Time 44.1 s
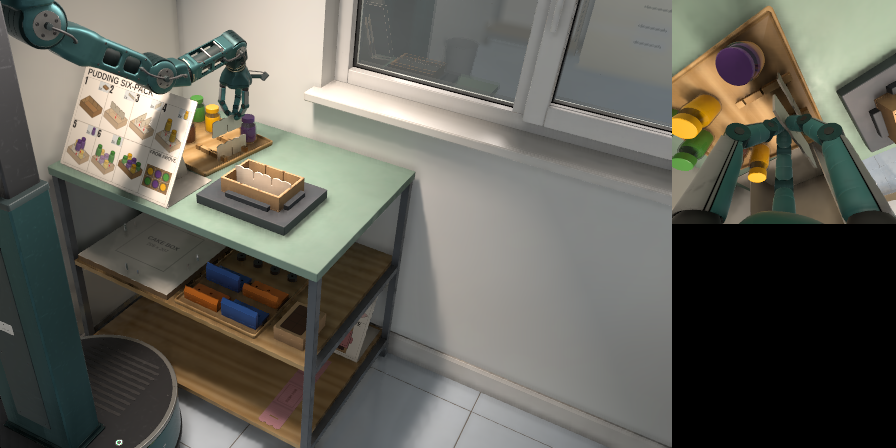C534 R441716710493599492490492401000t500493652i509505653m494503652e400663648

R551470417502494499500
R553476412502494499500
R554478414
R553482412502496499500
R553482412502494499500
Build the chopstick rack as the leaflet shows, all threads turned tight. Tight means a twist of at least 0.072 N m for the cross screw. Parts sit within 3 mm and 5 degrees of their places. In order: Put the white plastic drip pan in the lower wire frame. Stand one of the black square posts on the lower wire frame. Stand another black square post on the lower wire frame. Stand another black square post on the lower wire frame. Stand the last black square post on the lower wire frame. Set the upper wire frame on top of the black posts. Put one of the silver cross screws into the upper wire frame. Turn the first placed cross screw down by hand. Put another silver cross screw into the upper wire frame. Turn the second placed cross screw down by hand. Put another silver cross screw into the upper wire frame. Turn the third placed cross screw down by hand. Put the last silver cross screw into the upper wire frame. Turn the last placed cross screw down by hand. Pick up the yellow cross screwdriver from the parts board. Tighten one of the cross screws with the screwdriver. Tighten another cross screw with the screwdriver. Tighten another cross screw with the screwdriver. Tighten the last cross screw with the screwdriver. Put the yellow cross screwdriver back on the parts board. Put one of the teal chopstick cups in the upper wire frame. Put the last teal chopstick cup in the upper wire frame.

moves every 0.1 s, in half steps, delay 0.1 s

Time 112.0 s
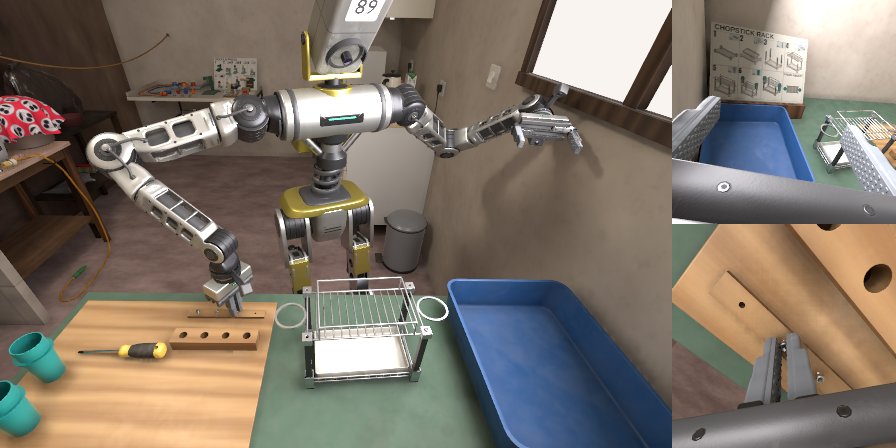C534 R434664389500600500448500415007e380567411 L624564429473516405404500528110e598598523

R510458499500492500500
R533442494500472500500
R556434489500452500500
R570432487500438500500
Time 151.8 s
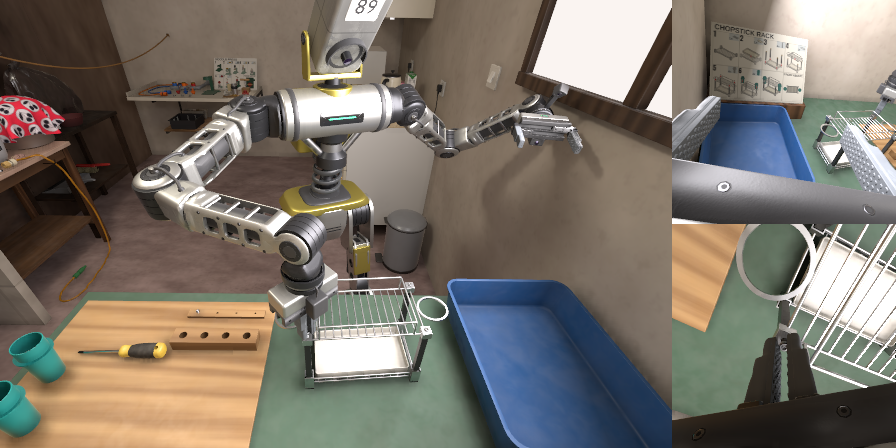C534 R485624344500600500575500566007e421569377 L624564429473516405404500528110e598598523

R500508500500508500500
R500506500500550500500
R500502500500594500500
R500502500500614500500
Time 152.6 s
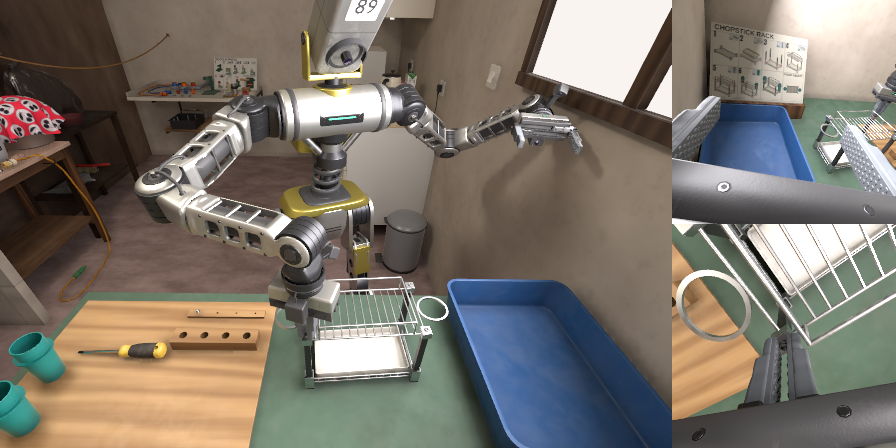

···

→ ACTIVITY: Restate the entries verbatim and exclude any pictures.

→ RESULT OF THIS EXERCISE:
Time 44.1 s
C534 R441716710493599492490492401000t500493652i509505653m494503652e400663648

R551470417502494499500
R553476412502494499500
R554478414
R553482412502496499500
R553482412502494499500
Build the chopstick rack as the leaflet shows, all threads turned tight. Tight means a twist of at least 0.072 N m for the cross screw. Parts sit within 3 mm and 5 degrees of their places. In order: Put the white plastic drip pan in the lower wire frame. Stand one of the black square posts on the lower wire frame. Stand another black square post on the lower wire frame. Stand another black square post on the lower wire frame. Stand the last black square post on the lower wire frame. Set the upper wire frame on top of the black posts. Put one of the silver cross screws into the upper wire frame. Turn the first placed cross screw down by hand. Put another silver cross screw into the upper wire frame. Turn the second placed cross screw down by hand. Put another silver cross screw into the upper wire frame. Turn the third placed cross screw down by hand. Put the last silver cross screw into the upper wire frame. Turn the last placed cross screw down by hand. Pick up the yellow cross screwdriver from the parts board. Tighten one of the cross screws with the screwdriver. Tighten another cross screw with the screwdriver. Tighten another cross screw with the screwdriver. Tighten the last cross screw with the screwdriver. Put the yellow cross screwdriver back on the parts board. Put one of the teal chopstick cups in the upper wire frame. Put the last teal chopstick cup in the upper wire frame.

moves every 0.1 s, in half steps, delay 0.1 s

Time 112.0 s
C534 R434664389500600500448500415007e380567411 L624564429473516405404500528110e598598523

R510458499500492500500
R533442494500472500500
R556434489500452500500
R570432487500438500500
Time 151.8 s
C534 R485624344500600500575500566007e421569377 L624564429473516405404500528110e598598523

R500508500500508500500
R500506500500550500500
R500502500500594500500
R500502500500614500500
Time 152.6 s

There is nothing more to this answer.